첫 번째 에이전틱 AI 만들기: MCP + Ollama 툴 호출 완전 가이드

발행: 2시간 전 (2025년 12월 12일 오후 06:54 GMT+9)

9 min read

원문: Dev.to

Source: Dev.to

소개

AI 에이전트를 구축하는 방법을 배워보세요. 도구를 사용하고, 결정을 내리며, 행동을 취할 수 있는 에이전트를 로컬 머신에서 실행할 수 있습니다.

배경

Ollama – 로컬 AI 모델 런타임 (AI용 Docker와 유사).
Tool calling – LLM이 함수가 필요함을 인식하고, 적절한 도구를 선택해 올바른 매개변수를 전달하고, 결과를 해석하도록 합니다.
MCP (Model‑Connector‑Protocol) – LLM이 도구와 데이터 소스에 연결되는 표준화된 방법 (AI용 USB‑C라고 생각하면 됩니다). FastMCP는 MCP 서버 구축을 간소화하는 파이썬 라이브러리입니다.

아키텍처

┌─────────────────────────────────────────────────────────────┐
│                    YOUR COMPUTER                            │
│                                                             │
│  ┌──────────────┐    ┌──────────────┐    ┌──────────────┐ │
│  │   Ollama     │◄──►│   Python     │◄──►│   FastMCP    │ │
│  │ (AI Brain)  │    │   Client     │    │   Server     │ │
│  └──────────────┘    └──────────────┘    └──────────────┘ │
│                                                             │
└─────────────────────────────────────────────────────────────┘

흐름

질문을 입력합니다.
파이썬 클라이언트가 사용 가능한 도구 목록과 함께 Ollama에 전송합니다.
Ollama가 도구가 필요한지 판단합니다.
클라이언트가 FastMCP를 통해 도구를 호출합니다.
결과가 Ollama에 다시 전달됩니다.
Ollama가 최종 답변을 생성합니다.

Ollama 설정

Linux

curl -fsSL https://ollama.ai/install.sh | sh

macOS

brew install ollama

Windows

Download from and run ollama --version.
You should see something like ollama version 0.1.x. Then start the server:

ollama serve

Keep this terminal open.

도구 호출을 지원하는 모델 다운로드

ollama pull llama3.2   # ~2 GB download
ollama run llama3.2

테스트:

>>> Hello! Who are you?
I'm Llama 3.2, an AI assistant...

>>> /bye

모델 지원 표

Model	Size	Speed	Best For
llama3.2	3 GB	Fast	Recommended for this tutorial
llama3.1	5 GB	Medium	More accurate responses
mistral	4 GB	Fast	Good general purpose
qwen2.5	4 GB	Fast	Multilingual support

도구를 지원하지 않는 모델

Model	Why Not?
codellama	Built only for code generation
llama2	Older architecture, no tool support
phi	Too small for complex tool reasoning

사용하려고 하면 Error: does not support tools (status code: 400) 오류가 발생합니다.

프로젝트 설정

mkdir mcp-ollama-tutorial
cd mcp-ollama-tutorial

# Virtual environment
python -m venv myenv
source myenv/bin/activate   # Linux/macOS
# myenv\Scripts\activate      # Windows

pip install fastmcp ollama requests
python -c "import fastmcp, ollama, requests; print('✅ All packages installed!')"

MCP 서버 구축

mcp_server.py 파일을 만들고:

# mcp_server.py
from fastmcp import FastMCP

mcp = FastMCP("My First MCP Server")

@mcp.tool()
def add(a: int, b: int) -> int:
    """Add two numbers together"""
    return a + b

@mcp.tool()
def greet(name: str) -> str:
    """Greet someone by name"""
    return f"Hello, {name}! Welcome!"

@mcp.tool()
def multiply(a: float, b: float) -> float:
    """Multiply two numbers"""
    return a * b

@mcp.tool()
def get_time() -> str:
    """Get the current time"""
    from datetime import datetime
    return datetime.now().strftime("%I:%M %p")

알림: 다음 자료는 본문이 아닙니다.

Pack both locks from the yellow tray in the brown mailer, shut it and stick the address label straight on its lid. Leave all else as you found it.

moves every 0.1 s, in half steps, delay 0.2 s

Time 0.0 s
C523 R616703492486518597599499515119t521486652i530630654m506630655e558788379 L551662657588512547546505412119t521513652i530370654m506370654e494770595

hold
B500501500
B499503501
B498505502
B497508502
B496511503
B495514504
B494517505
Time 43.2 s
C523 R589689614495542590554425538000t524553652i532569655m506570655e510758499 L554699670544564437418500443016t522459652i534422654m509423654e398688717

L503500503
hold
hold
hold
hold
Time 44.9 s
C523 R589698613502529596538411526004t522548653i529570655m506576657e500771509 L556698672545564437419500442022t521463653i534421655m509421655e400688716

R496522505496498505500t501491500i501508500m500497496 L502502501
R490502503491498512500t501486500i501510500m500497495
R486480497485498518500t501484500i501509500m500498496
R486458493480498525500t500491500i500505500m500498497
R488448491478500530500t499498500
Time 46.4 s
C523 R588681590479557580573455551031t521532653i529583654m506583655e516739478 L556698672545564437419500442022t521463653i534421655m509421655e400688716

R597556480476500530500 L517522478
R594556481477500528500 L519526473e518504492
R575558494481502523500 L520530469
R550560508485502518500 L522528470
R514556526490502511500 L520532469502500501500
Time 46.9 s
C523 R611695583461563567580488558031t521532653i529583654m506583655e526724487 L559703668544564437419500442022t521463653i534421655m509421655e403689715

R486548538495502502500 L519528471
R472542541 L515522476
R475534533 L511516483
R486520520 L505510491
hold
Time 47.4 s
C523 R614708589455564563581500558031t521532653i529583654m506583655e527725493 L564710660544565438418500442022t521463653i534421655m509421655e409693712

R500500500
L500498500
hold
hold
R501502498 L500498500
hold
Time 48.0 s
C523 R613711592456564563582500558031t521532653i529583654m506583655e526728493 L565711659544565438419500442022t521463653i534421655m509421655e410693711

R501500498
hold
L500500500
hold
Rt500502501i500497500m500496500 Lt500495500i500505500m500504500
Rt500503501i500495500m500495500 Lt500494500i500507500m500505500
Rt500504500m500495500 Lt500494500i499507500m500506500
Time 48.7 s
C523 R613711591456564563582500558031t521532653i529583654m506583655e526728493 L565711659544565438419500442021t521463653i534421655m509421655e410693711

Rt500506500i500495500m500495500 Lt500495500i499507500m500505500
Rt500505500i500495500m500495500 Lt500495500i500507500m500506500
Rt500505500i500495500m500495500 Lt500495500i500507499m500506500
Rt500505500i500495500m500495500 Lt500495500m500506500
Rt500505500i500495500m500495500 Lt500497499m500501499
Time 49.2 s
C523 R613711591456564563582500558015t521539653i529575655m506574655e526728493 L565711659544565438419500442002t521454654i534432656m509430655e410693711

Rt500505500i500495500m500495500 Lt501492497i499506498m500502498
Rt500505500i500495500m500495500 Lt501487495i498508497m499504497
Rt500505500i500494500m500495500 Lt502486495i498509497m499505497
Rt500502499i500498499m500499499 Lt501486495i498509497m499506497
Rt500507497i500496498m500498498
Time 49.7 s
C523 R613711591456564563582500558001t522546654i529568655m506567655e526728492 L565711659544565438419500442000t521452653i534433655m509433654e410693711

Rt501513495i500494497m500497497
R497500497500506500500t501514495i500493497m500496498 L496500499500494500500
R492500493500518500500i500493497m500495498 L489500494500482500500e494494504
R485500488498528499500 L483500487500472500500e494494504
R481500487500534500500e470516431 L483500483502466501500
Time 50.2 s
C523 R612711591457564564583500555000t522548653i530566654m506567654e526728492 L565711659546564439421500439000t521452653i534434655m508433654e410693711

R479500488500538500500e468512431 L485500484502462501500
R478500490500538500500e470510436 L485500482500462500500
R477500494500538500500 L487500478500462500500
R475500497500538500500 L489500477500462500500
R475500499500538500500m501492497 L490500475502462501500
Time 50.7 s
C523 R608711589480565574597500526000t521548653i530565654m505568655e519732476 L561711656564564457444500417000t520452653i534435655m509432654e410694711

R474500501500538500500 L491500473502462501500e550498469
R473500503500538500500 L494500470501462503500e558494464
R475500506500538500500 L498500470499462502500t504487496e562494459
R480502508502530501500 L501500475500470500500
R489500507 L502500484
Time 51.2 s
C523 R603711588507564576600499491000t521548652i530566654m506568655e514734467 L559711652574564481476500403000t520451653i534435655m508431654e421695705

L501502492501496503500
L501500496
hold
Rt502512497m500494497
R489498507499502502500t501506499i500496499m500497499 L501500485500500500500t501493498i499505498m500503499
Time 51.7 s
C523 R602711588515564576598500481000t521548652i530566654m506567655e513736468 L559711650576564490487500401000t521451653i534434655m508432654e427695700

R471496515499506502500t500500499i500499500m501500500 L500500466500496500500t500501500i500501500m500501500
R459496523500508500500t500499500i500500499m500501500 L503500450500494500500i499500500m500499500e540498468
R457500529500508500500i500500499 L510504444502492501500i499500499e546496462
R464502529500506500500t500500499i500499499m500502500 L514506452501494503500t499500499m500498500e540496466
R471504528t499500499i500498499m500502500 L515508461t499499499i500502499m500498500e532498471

if __name__ == "__main__":
    mcp.run(transport="sse", port=8080)

서버 실행:

python mcp_server.py

다음과 같은 메시지가 표시됩니다:

INFO:     Started server process
INFO:     Uvicorn running on http://127.0.0.1:8080
✅ Checkpoint: Your tool server is running!

이 터미널을 열어 둡니다.

클라이언트 구축

client_ollama.py 파일을 만들고:

# client_ollama.py
import json
import ollama
from fastmcp import Client as MCPClient
import asyncio

OLLAMA_MODEL = "llama3.2"
MCP_SERVER_URL = "http://127.0.0.1:8080/mcp"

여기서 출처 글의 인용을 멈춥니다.